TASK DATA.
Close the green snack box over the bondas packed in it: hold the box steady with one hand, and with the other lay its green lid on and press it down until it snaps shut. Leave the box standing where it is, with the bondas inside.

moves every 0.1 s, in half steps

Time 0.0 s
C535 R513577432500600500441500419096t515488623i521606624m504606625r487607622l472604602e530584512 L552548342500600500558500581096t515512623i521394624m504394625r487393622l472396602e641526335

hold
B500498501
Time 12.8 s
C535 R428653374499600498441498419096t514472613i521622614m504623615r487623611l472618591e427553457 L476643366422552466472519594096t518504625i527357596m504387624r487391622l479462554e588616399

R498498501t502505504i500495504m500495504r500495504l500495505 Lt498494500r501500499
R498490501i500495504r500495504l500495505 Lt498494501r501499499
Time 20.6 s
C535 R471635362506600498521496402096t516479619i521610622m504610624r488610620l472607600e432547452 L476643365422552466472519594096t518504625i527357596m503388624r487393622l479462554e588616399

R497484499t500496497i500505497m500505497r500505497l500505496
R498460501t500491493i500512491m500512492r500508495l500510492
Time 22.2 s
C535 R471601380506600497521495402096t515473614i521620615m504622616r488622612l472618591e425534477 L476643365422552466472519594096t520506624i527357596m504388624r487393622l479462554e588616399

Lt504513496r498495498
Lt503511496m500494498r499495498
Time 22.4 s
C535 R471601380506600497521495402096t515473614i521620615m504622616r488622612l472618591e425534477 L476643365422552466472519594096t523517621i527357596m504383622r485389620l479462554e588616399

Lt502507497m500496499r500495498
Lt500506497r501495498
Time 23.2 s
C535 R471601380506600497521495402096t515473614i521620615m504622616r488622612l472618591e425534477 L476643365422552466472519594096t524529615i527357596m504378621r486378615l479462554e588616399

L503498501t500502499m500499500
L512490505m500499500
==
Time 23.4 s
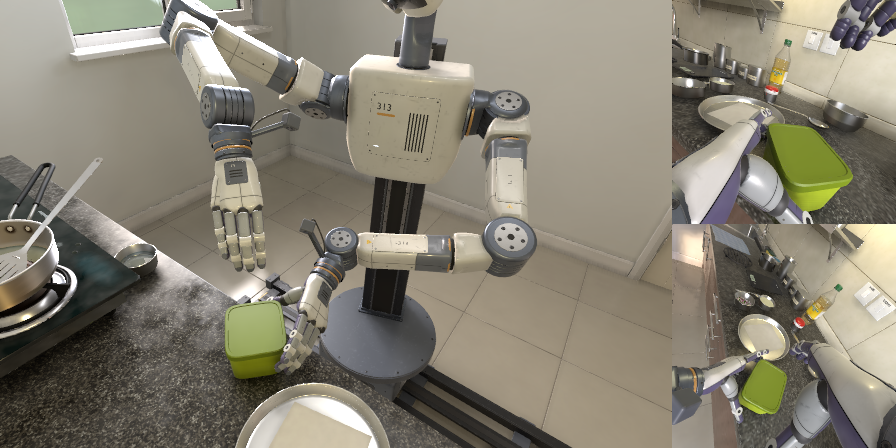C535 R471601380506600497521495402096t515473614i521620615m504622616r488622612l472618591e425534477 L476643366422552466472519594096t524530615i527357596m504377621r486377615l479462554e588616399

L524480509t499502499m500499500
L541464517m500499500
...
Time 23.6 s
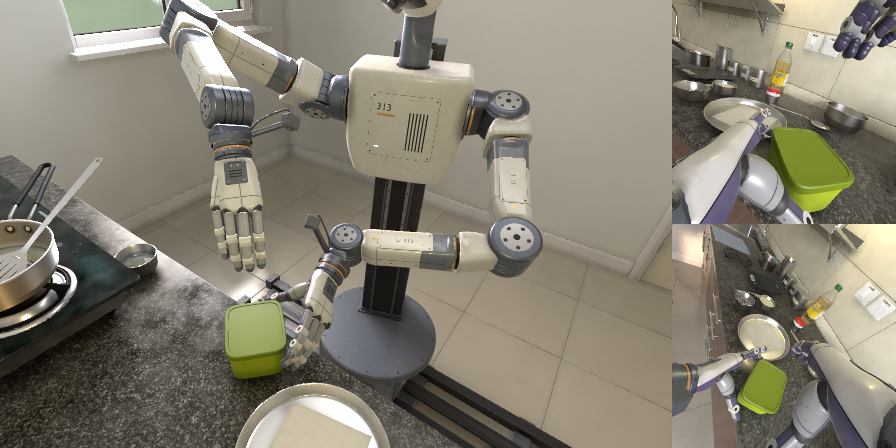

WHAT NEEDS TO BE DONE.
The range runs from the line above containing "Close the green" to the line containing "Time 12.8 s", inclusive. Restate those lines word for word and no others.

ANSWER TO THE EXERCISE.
Close the green snack box over the bondas packed in it: hold the box steady with one hand, and with the other lay its green lid on and press it down until it snaps shut. Leave the box standing where it is, with the bondas inside.

moves every 0.1 s, in half steps

Time 0.0 s
C535 R513577432500600500441500419096t515488623i521606624m504606625r487607622l472604602e530584512 L552548342500600500558500581096t515512623i521394624m504394625r487393622l472396602e641526335

hold
B500498501
Time 12.8 s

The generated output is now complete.